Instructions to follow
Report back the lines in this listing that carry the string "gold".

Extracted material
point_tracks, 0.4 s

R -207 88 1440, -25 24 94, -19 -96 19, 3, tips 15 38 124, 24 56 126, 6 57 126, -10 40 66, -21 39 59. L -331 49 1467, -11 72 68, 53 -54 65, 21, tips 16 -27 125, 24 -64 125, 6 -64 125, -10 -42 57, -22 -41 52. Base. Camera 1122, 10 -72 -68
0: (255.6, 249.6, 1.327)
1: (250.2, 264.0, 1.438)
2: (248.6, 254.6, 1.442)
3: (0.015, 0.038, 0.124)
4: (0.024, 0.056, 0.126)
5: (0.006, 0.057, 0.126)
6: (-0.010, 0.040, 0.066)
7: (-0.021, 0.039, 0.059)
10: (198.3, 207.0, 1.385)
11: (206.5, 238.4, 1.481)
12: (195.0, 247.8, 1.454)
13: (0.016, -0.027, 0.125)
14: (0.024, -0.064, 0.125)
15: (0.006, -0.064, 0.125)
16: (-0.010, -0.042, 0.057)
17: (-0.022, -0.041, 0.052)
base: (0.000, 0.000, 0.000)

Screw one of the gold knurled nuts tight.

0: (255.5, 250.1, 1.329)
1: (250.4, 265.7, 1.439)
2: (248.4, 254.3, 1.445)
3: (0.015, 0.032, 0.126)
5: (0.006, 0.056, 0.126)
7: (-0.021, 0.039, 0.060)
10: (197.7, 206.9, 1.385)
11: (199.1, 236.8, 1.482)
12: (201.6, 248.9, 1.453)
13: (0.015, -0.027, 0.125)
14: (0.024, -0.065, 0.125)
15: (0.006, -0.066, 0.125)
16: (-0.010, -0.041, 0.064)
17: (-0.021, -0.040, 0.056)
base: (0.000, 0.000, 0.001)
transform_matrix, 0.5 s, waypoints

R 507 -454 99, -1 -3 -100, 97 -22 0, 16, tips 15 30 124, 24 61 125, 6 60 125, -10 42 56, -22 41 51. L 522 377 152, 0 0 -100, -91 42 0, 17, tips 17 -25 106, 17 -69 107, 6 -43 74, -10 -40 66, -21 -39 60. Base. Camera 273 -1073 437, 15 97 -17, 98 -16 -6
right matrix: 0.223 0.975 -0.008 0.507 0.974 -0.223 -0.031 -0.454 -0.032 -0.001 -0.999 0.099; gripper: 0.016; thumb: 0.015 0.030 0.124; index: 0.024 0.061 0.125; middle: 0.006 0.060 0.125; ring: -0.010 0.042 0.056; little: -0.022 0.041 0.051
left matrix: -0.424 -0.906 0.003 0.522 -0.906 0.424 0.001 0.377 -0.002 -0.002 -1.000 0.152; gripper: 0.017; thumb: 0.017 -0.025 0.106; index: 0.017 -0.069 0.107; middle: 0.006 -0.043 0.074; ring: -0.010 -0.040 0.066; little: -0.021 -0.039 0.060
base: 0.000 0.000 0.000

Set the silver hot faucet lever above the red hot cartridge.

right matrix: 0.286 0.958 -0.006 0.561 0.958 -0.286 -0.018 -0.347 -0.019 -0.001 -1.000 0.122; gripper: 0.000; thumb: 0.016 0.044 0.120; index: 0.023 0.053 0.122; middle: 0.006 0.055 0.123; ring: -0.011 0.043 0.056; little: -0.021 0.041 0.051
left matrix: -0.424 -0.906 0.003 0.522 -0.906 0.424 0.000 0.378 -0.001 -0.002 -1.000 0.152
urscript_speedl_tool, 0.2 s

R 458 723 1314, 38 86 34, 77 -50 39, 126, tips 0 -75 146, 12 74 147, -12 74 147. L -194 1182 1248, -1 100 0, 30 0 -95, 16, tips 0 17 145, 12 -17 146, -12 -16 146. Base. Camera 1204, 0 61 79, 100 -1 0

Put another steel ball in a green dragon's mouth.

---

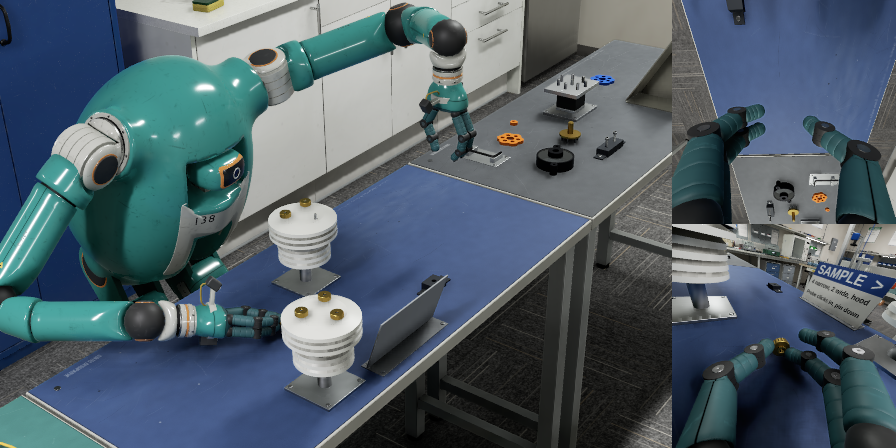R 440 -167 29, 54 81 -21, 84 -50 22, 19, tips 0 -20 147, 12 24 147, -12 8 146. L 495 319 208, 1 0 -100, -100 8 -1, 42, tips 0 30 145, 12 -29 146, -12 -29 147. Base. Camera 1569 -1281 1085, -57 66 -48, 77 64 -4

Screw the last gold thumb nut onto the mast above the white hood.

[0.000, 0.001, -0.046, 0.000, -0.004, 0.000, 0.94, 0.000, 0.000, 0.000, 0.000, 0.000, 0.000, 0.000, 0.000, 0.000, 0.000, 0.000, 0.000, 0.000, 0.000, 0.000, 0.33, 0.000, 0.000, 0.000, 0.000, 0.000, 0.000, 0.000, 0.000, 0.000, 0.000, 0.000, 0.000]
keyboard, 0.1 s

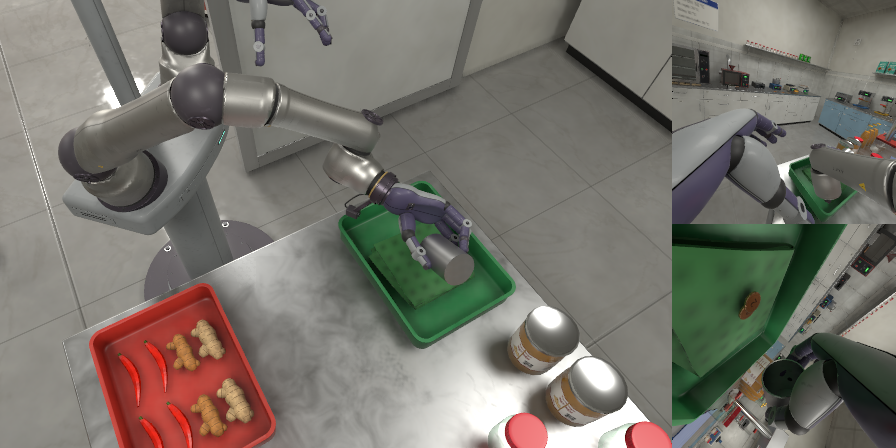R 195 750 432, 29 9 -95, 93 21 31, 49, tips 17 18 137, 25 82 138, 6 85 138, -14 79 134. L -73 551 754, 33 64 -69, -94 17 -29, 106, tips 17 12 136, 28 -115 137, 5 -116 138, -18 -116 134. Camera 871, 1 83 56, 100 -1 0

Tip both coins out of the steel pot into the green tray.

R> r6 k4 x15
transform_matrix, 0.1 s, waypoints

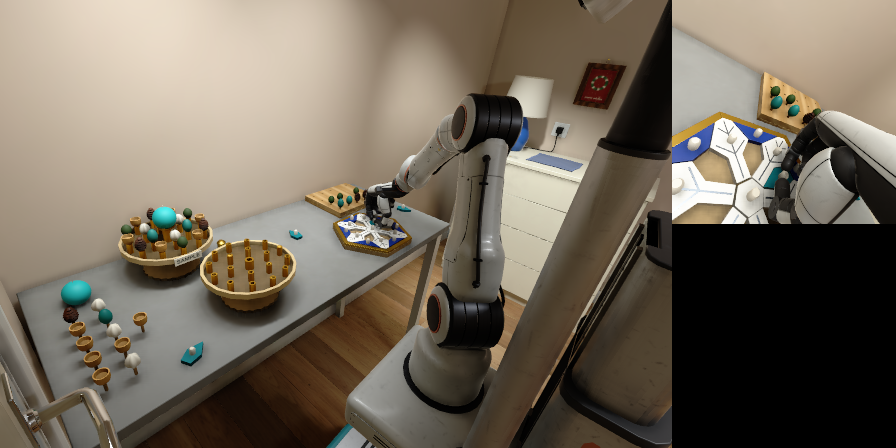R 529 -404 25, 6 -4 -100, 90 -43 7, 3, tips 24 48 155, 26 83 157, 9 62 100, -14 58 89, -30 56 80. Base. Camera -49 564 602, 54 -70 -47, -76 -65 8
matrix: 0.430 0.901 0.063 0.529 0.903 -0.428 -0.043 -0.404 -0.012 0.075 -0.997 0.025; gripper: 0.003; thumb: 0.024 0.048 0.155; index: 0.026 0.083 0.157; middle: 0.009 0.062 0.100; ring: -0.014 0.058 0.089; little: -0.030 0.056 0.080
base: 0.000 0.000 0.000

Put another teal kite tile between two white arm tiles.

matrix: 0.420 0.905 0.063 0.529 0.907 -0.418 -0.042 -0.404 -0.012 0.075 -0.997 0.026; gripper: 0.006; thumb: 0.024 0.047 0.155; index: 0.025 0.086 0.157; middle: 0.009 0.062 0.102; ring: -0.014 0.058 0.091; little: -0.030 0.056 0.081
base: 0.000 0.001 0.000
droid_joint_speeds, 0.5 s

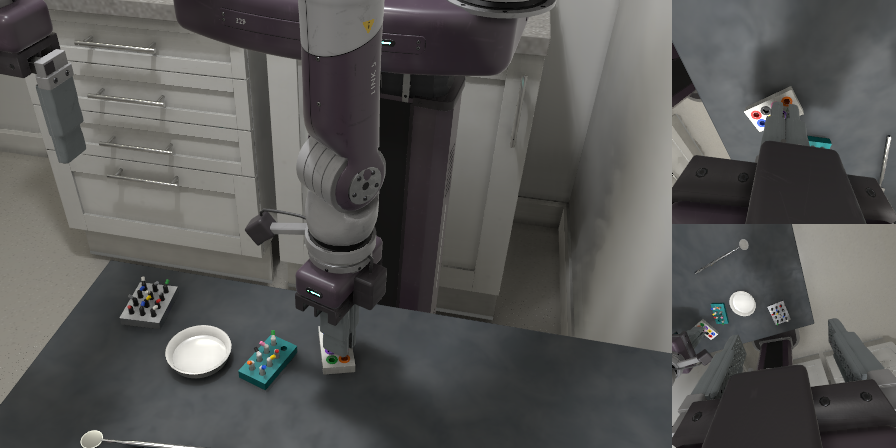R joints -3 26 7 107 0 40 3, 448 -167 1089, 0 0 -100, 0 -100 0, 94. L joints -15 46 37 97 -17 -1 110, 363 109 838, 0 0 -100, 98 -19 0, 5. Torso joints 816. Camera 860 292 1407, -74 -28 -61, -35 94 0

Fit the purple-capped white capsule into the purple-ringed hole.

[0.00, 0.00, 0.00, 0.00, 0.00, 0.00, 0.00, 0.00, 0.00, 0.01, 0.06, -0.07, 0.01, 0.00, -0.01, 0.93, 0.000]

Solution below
Screw one of the gold knurled nuts tight.
Screw the last gold thumb nut onto the mast above the white hood.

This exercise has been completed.